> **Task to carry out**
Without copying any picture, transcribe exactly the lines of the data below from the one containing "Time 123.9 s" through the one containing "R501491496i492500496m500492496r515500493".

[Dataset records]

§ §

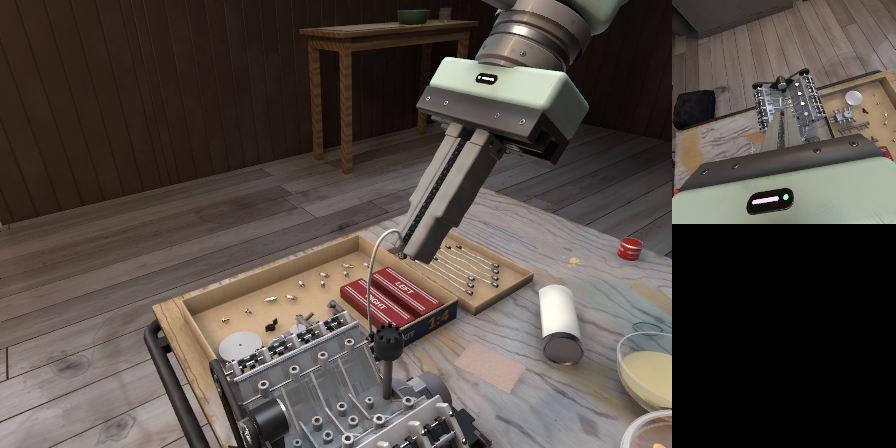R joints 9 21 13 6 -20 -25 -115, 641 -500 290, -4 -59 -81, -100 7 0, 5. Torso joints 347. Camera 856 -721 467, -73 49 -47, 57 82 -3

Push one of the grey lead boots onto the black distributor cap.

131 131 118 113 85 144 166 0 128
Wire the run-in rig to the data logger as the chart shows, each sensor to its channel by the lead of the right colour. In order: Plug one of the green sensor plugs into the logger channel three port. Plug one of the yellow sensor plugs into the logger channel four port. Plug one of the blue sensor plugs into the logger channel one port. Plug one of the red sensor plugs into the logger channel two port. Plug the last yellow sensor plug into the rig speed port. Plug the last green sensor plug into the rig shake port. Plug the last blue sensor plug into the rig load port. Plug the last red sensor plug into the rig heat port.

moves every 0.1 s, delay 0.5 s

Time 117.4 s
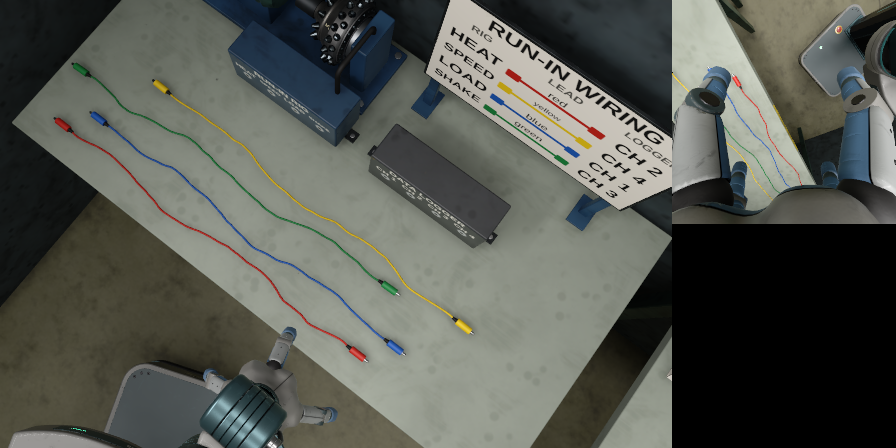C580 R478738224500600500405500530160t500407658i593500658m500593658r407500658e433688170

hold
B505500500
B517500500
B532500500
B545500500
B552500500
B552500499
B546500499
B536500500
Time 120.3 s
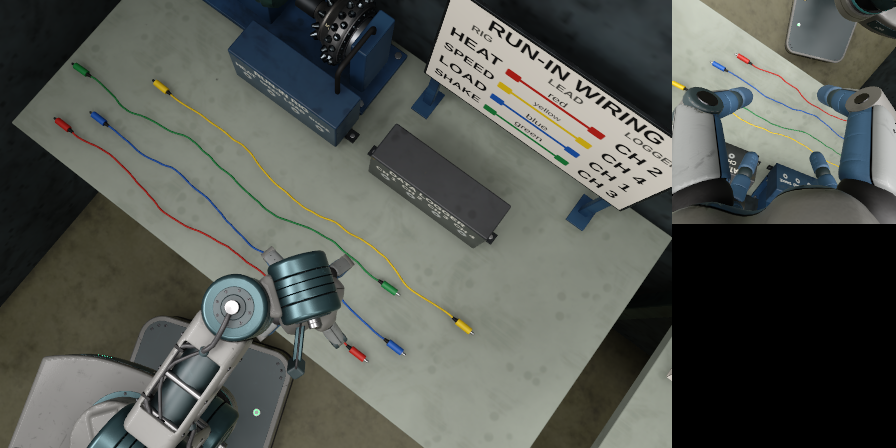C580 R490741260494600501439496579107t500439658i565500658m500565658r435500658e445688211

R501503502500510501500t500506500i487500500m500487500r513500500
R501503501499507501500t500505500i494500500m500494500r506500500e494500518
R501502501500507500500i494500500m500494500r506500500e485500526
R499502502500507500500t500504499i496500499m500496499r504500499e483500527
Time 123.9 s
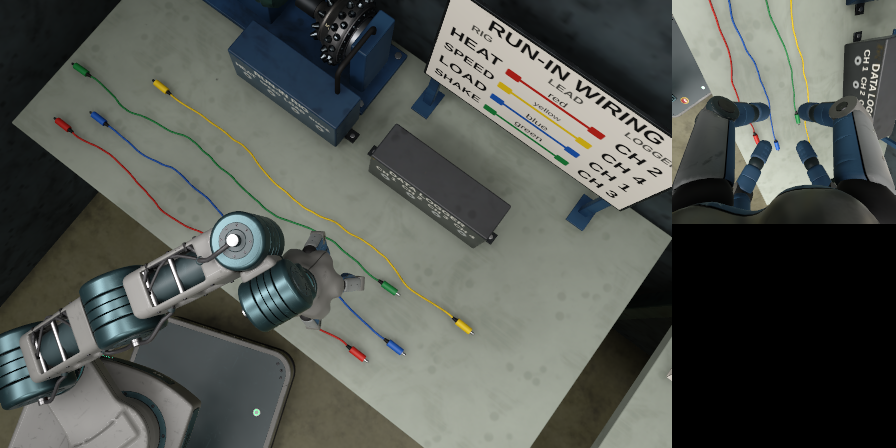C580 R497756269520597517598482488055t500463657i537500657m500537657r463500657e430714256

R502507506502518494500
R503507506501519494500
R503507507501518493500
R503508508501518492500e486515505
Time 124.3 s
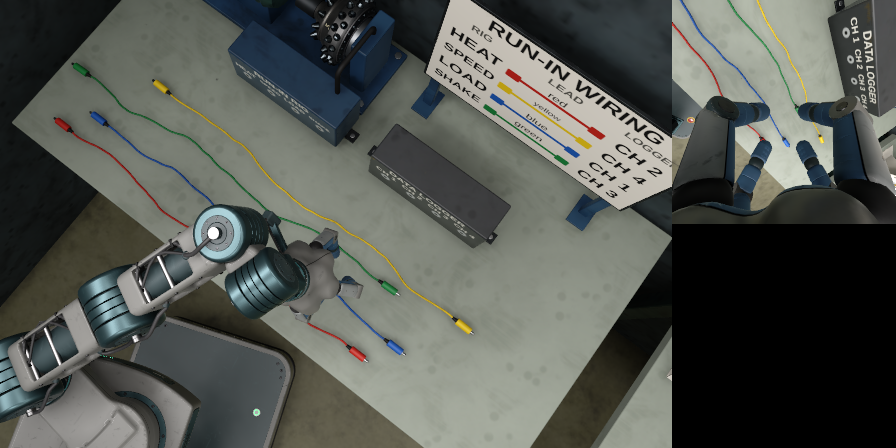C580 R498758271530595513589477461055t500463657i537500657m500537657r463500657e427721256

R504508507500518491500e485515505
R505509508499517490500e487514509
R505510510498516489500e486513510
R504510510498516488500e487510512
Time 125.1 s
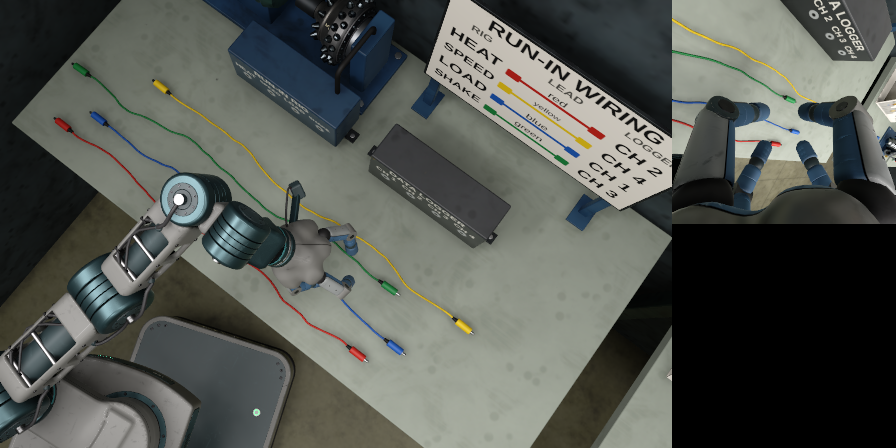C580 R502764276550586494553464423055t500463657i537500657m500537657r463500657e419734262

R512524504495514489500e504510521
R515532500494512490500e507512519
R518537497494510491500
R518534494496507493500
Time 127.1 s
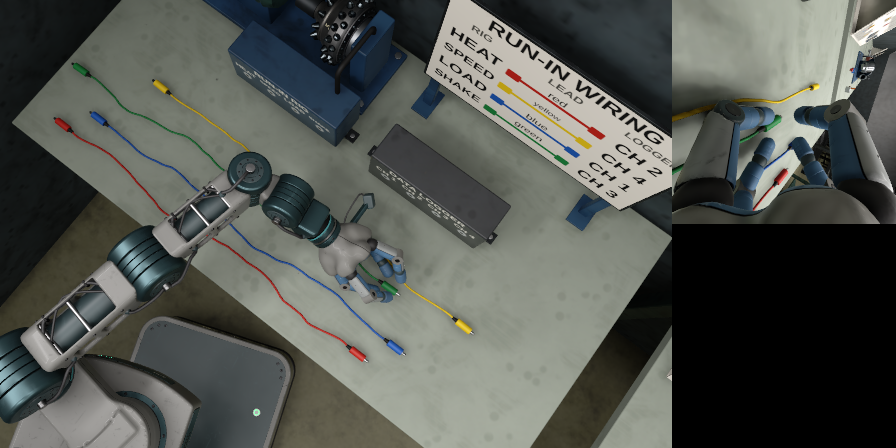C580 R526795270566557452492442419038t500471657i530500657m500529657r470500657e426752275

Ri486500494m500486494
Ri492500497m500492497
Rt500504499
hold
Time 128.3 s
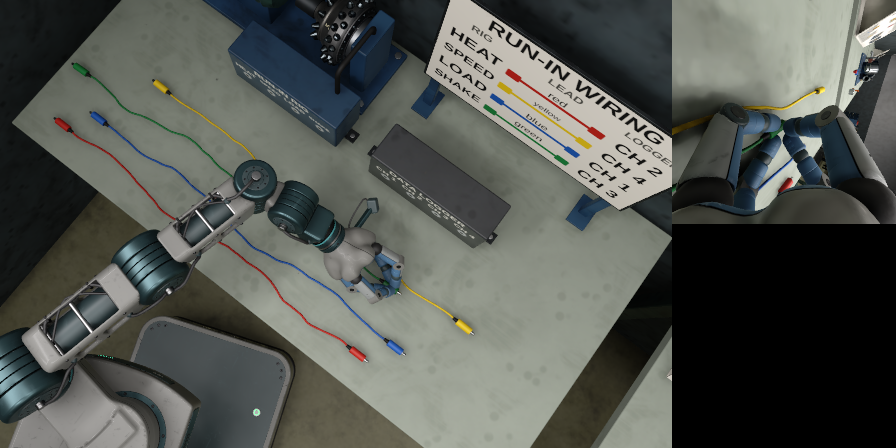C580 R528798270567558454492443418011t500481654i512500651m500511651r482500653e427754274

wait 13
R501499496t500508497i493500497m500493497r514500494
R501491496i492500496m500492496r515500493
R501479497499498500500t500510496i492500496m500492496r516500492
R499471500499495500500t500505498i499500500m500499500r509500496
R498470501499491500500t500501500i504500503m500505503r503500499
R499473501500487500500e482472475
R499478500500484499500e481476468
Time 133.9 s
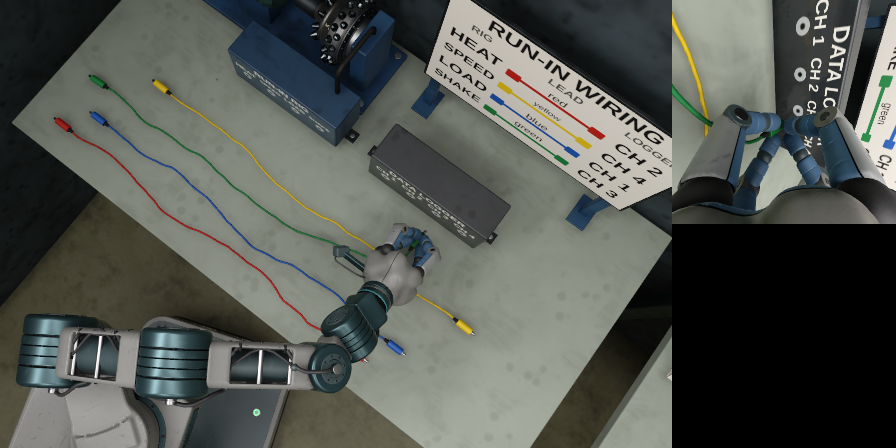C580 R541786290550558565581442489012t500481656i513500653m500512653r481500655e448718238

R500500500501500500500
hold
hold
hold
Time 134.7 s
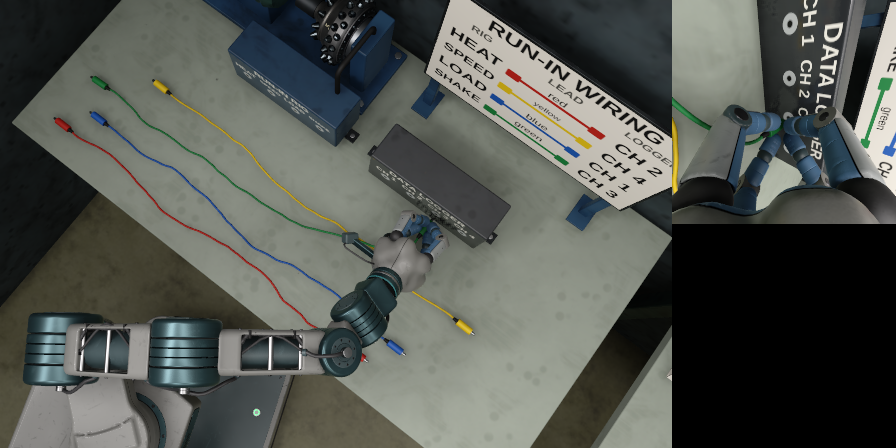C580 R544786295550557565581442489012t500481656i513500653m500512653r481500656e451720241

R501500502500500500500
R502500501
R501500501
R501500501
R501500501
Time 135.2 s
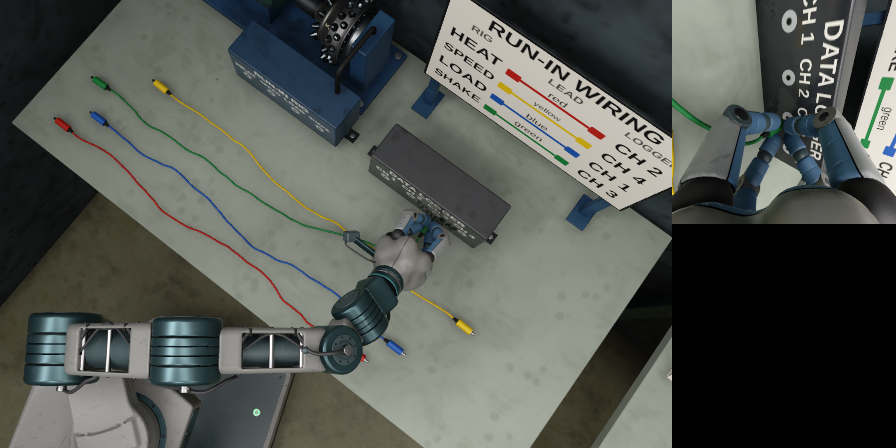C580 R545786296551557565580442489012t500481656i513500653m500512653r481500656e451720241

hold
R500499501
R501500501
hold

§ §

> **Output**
Time 123.9 s
C580 R497756269520597517598482488055t500463657i537500657m500537657r463500657e430714256

R502507506502518494500
R503507506501519494500
R503507507501518493500
R503508508501518492500e486515505
Time 124.3 s
C580 R498758271530595513589477461055t500463657i537500657m500537657r463500657e427721256

R504508507500518491500e485515505
R505509508499517490500e487514509
R505510510498516489500e486513510
R504510510498516488500e487510512
Time 125.1 s
C580 R502764276550586494553464423055t500463657i537500657m500537657r463500657e419734262

R512524504495514489500e504510521
R515532500494512490500e507512519
R518537497494510491500
R518534494496507493500
Time 127.1 s
C580 R526795270566557452492442419038t500471657i530500657m500529657r470500657e426752275

Ri486500494m500486494
Ri492500497m500492497
Rt500504499
hold
Time 128.3 s
C580 R528798270567558454492443418011t500481654i512500651m500511651r482500653e427754274

wait 13
R501499496t500508497i493500497m500493497r514500494
R501491496i492500496m500492496r515500493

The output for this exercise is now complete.